Understanding Workflows (Folders over Frameworks)¶
So far you've built single steps: a chat reply, a RAG answer, an agent that calls a tool. Real work is usually several steps: research, then outline, then draft, then check. This guide is about orchestrating those steps without a heavy framework.
The problem with one giant prompt¶
The obvious way to do a multi-step task is to stuff everything into a single enormous prompt: "research X, then outline it, then write 800 words, then…". Two things go wrong:
- The model loses focus. Buried instructions get ignored (the "lost in the middle" effect). More context is not always better context.
- You can't see or steer the middle. If the final draft is wrong, you can't tell which step went wrong, and you can't fix the outline before it becomes a bad draft.
The idea: folders are the architecture¶
The Interpretable Context Methodology (ICM), "folders over frameworks", takes the Unix philosophy ("make each stage do one thing well") and applies it to AI. Instead of orchestration code, a workflow is just a folder of numbered stages:
workspace/
├── CONTEXT.md # the overall goal / system prompt (optional)
├── references/ # stable rules: the "factory"
└── stages/
├── 01_research/
│ ├── CONTEXT.md # instructions for THIS stage
│ └── output/ # output.md is written here
└── 02_draft/
├── CONTEXT.md
└── output/
One orchestrating model walks the stages in order. For each stage it reads that
stage's CONTEXT.md plus the previous stage's output, does the work, and
writes a new file. That's the whole mechanism.
Why this is nice for learning (and for real work):
- It's a glass box. Every intermediate result is a readable file you can open.
- Anyone can change it. Reorder steps by renaming folders; change a prompt by editing a markdown file. No code, no redeploy.
- It's portable and durable. The "logic" is just text and folders. It
survives model upgrades and copies with
cp -r.
💡 This is how the tools you already use work. Claude Code reads a
CLAUDE.md, loads "skills" from folders, and delegates to sub-agents. The filesystem is the coordination layer.
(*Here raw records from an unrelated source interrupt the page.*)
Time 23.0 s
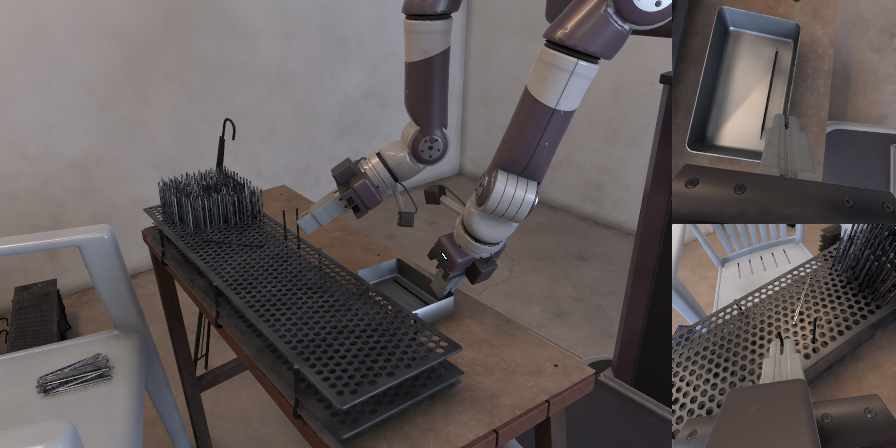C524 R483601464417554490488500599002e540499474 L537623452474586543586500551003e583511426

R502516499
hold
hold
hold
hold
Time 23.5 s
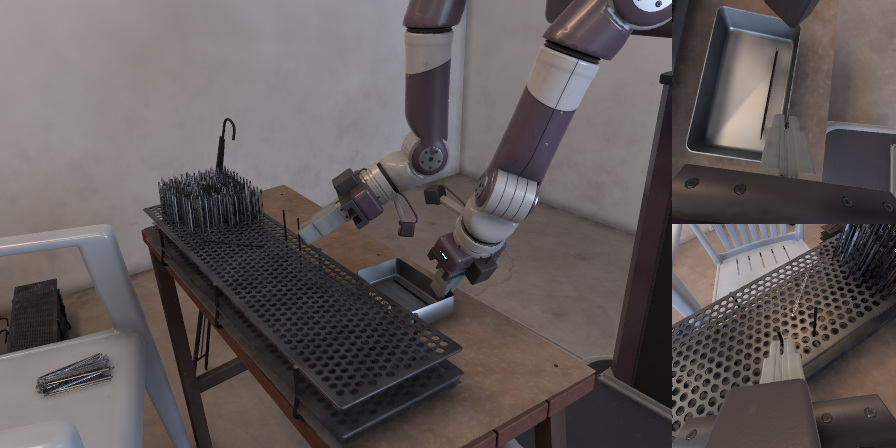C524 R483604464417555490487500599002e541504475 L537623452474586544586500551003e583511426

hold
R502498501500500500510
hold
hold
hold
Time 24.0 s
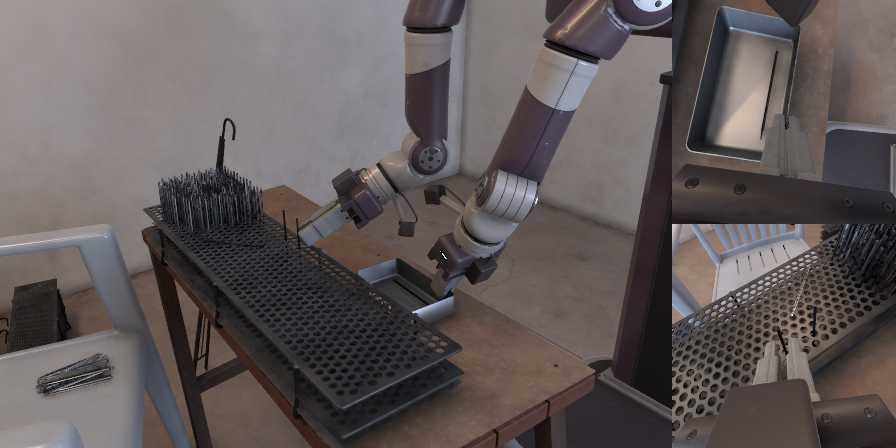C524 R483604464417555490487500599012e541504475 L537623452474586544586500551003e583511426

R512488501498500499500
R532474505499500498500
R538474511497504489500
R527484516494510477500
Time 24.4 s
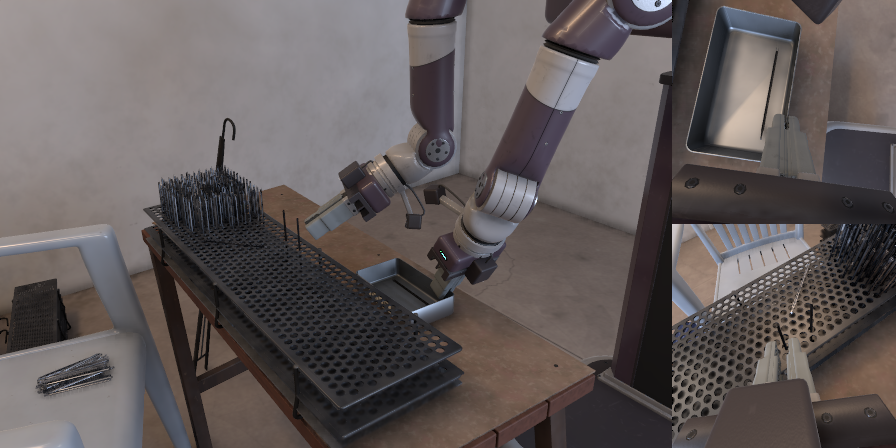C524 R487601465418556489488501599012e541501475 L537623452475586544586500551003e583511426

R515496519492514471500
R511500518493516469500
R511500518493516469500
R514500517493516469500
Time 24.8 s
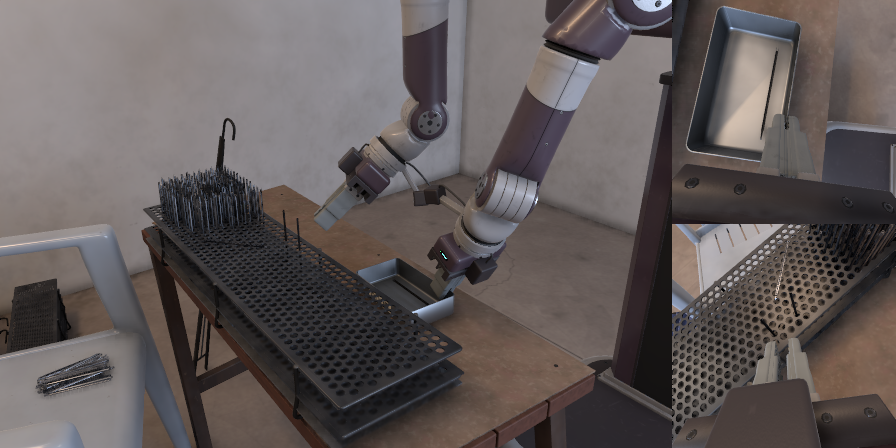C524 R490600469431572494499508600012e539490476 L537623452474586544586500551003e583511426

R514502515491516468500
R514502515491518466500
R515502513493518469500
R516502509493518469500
Learn this and you understand modern agentic tooling.
Two ideas worth internalising¶
1. Factory vs. Product. Keep rules separate from data.
references/(the factory) holds stable constraints: a voice guide, a rubric, domain facts. These are rules to follow, the same on every run.- A stage's input (the product) is the specific material to transform, the previous step's output.
Separating them tells the model what to obey versus what to work on, and keeps each step's context small and focused.
2. Review gates: fix the source, not the output. Because every step writes a
file, you can stop, read it, and edit it before the next step runs. Your edit
becomes the new ground truth. If a step is consistently wrong, don't keep
hand-fixing its output ("patching the binary"). Edit the stage's CONTEXT.md or
a reference file ("fixing the source") so it's right on every future run.
In practice, human attention follows a U-shape: heavy at the start (setting direction), light in the middle (the model follows the rules), and heavy again at the end (final alignment).
Doing it in Hands-On AI¶
Hands-On AI ships a tiny runner (the Pipeline) that does exactly this. It is
deliberately sequential and human-in-the-loop: run_next() runs one stage
and stops, so you review the file before continuing.
from hands_on_ai.workflow import Pipeline, init_workspace
# Create a starter workspace with two stages
init_workspace("essay", ["research", "draft"], system="You are a writing assistant.")
# ...edit stages/01_research/CONTEXT.md and stages/02_draft/CONTEXT.md...
pipe = Pipeline("essay")
pipe.status() # [ ] 01_research [ ] 02_draft
pipe.run_next() # runs 01, writes stages/01_research/output/output.md, stops
# open that file, read it, edit if needed...
pipe.run_next() # runs 02 using your (possibly edited) research
run_all() exists for when you trust a pipeline, but run_next() (run, review,
continue) is the point.
The Build a Pipeline project walks through this end to end.
When to use what¶
ICM is one tool, not the only one. Be honest about the fit:
| Use | Reach for |
|---|---|
| Sequential, reviewable steps (research → draft → polish) | A workflow (this) |
| One question, maybe one tool call | An agent |
| Thousands of concurrent users, millisecond agent-to-agent messaging | A real framework (LangChain, etc.) |
Workflows are sequential and human-in-the-loop by design. Need parallelism? Run separate workflows yourself and decide how to combine them, a deliberate human choice, not a hidden autonomous loop.
For more on where this little runner fits next to production frameworks (and when to reach for one), see What this is (and isn't).
The honest summary: models are ephemeral, but context and structure are durable. Organising the information well often matters more than the orchestration code you didn't have to write.